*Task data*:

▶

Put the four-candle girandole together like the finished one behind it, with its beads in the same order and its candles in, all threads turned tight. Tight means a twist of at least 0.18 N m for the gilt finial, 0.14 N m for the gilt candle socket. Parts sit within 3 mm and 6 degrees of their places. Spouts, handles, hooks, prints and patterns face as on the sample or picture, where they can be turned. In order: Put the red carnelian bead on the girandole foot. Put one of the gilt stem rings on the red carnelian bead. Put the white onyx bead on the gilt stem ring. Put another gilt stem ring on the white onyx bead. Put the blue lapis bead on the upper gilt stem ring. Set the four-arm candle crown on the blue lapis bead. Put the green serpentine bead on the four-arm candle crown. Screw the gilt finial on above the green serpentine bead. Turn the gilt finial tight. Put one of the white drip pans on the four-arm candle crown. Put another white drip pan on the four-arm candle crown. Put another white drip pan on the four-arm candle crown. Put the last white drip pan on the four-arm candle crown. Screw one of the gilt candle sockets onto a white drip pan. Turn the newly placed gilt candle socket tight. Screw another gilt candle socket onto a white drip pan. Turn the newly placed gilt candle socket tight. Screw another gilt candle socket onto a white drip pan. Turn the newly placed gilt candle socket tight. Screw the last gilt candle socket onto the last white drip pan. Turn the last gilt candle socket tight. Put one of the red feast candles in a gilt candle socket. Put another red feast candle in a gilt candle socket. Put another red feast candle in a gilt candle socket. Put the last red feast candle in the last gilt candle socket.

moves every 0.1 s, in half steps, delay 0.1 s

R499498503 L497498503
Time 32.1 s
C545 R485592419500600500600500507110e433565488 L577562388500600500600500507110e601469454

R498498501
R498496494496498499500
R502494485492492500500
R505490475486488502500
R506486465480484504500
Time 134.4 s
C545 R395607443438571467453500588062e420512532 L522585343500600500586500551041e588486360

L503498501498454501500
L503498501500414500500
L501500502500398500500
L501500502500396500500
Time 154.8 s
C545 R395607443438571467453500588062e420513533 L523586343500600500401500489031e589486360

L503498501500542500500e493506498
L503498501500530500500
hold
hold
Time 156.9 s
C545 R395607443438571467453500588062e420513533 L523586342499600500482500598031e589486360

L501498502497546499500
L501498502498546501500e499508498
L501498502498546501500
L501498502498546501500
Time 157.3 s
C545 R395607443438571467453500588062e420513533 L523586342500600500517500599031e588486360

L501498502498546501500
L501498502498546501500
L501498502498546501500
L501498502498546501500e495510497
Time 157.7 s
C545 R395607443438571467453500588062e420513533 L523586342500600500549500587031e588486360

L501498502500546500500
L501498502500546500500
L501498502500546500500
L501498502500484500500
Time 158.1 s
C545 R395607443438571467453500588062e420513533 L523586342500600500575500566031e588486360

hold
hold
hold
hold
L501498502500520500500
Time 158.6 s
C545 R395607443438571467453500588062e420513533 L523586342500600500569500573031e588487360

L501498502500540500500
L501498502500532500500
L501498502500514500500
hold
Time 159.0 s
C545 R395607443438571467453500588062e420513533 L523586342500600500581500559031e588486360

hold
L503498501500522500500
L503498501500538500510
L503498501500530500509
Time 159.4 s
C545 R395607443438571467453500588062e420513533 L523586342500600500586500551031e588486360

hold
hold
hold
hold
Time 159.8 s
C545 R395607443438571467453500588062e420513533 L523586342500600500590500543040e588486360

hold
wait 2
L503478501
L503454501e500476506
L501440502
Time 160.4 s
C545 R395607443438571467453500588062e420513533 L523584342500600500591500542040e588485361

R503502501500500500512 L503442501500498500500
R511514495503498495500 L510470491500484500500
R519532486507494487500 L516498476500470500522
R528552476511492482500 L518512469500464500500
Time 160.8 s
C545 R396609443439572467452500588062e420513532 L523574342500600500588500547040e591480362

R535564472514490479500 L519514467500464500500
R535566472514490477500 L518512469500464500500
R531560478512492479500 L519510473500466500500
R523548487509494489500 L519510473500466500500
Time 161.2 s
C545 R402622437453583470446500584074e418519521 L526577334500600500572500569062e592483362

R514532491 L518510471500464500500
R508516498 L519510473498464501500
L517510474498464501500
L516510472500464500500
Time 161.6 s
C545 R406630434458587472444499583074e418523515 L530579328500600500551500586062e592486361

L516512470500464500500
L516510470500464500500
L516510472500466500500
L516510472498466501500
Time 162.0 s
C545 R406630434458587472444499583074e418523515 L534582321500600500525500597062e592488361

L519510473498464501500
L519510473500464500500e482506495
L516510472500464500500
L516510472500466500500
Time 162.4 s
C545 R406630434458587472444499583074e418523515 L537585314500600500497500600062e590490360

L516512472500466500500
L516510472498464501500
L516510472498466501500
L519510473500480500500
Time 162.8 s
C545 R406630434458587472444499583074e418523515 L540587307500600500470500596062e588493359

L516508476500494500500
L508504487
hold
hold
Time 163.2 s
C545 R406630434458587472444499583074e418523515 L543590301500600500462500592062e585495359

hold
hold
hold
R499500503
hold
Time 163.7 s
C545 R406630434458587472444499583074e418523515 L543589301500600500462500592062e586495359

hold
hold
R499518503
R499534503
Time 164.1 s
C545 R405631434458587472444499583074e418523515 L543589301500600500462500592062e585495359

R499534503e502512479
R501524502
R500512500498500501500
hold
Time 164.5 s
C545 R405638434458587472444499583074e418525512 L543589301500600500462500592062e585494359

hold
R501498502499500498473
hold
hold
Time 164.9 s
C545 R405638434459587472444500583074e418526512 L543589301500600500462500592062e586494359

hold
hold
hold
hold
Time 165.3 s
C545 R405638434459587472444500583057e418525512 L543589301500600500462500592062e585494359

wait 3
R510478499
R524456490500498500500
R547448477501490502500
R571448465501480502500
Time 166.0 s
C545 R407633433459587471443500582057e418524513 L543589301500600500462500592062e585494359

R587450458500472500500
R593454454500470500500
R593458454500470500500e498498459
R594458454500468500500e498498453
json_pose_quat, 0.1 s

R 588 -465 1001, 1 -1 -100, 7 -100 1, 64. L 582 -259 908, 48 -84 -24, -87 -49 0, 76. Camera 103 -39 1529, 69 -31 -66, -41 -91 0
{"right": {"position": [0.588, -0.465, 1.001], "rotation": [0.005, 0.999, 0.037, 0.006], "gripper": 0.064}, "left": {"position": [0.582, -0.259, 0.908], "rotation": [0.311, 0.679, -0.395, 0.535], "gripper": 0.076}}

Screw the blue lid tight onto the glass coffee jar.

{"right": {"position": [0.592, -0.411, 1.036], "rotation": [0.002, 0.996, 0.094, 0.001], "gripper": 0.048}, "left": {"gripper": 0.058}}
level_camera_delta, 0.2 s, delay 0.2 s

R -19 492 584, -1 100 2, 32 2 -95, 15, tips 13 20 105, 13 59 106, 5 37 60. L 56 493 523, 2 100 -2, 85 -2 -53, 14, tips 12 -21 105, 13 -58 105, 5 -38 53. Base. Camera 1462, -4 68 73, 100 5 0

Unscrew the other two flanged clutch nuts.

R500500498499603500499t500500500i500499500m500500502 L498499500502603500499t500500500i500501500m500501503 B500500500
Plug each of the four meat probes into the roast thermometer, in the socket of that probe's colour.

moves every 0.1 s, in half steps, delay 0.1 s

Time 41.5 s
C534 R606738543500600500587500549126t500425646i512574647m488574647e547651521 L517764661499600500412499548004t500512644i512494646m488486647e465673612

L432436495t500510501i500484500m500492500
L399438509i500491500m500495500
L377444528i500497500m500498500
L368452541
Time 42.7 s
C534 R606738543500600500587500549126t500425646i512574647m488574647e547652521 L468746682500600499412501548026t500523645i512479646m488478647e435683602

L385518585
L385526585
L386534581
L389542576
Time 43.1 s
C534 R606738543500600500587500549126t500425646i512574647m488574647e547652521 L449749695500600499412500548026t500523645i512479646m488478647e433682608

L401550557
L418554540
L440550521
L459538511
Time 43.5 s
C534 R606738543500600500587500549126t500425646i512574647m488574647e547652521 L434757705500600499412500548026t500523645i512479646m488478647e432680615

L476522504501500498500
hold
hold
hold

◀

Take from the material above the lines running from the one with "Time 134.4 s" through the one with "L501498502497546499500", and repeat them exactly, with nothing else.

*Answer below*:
Time 134.4 s
C545 R395607443438571467453500588062e420512532 L522585343500600500586500551041e588486360

L503498501498454501500
L503498501500414500500
L501500502500398500500
L501500502500396500500
Time 154.8 s
C545 R395607443438571467453500588062e420513533 L523586343500600500401500489031e589486360

L503498501500542500500e493506498
L503498501500530500500
hold
hold
Time 156.9 s
C545 R395607443438571467453500588062e420513533 L523586342499600500482500598031e589486360

L501498502497546499500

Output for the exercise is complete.